Le Nobel pour l'Union européenne, quel prix !
Drapeau de l’Union européenne Auteur : fdecomite Certains droits réservés

À l’heure où l’Union européenne est dans une crise profonde tant économique que politique, le comité d’attribution du Prix Nobel de la Paix a agi, de concert et à l’unanimité, pour célébrer la plus belle construction humaine, garante et symbole de la paix sur notre continent.

L’Union, une idée tellement humaine :

Si ce sont les États qui ont permis l’existence de l’Union, ce sont des hommes qui en sont à l’origine. Saluons cette reconnaissance, certes tardive, du travail emmené par des hommes (Monnet, Schuman, Spaak, Spinelli, Adenauer, Veil et tant d’autres) qui ont su créer les germes d’une paix durable entre les peuples.

Derrière l’Union, ce ne sont pas les institutions, ni même ses règles, c’est une idée, un idéal qui a été récompensé. Oui, l’Europe est née autour d’une communauté réduite autour du charbon et de l’acier. Mais, Monnet (encore) avait d’autres desseins, n’hésitant pas à saluer la première Cour comme « non pas la Cour du charbon et de l’acier, mais la Cour d’une fédération européenne ». Les traités européens sont certes marqués du sceau de l’économie originelle, mais ils portaient en eux les racines d’une nouvelle ère en prônant « une union sans cesse plus étroite entre les peuples européens ».

L’Union n’est pas qu’un collège d’États, elle est avant tout une communauté de personnes.
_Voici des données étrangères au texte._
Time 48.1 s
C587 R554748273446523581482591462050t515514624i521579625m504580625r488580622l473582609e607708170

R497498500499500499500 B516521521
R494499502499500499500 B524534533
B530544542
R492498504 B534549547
L’Union, une idée toujours plus d’actualité :

Ce prix (il faut le reconnaître) arrive à point nommé. Alors que le sentiment anti-européen se propage, que les dirigeants cherchent leur repli sur soi, cette récompense appelle à réfléchir à ce qui fait la spécificité de l’Union. Il y a deux ans déjà, le Taurillon rappelait l’intérêt d’un tel prix pour le futur de l’UE.
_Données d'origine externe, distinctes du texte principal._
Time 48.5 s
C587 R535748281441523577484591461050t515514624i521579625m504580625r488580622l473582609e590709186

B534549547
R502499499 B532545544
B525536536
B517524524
Pourquoi l’Union est elle la seule organisation dans laquelle les Etats ne s’affrontent ils pas ? C’est vers la Commission et la Cour de justice, ces institutions si décriées dans les milieux souverainistes, qu’il faut se tourner. En effet, en acceptant de déléguer une partie de leurs prérogatives, les Etats ont permis à des institutions européennes de régler leurs différends et de promouvoir un intérêt commun européen.

Au demeurant, ce prix doit servir de tremplin pour régénérer la réflexion au sein de l’Union. A l’époque de sa création, les fondations mises en place par les pères fondateurs avaient été révolutionnaires, l’heure est à la révolution des idées, l’heure est au fédéralisme.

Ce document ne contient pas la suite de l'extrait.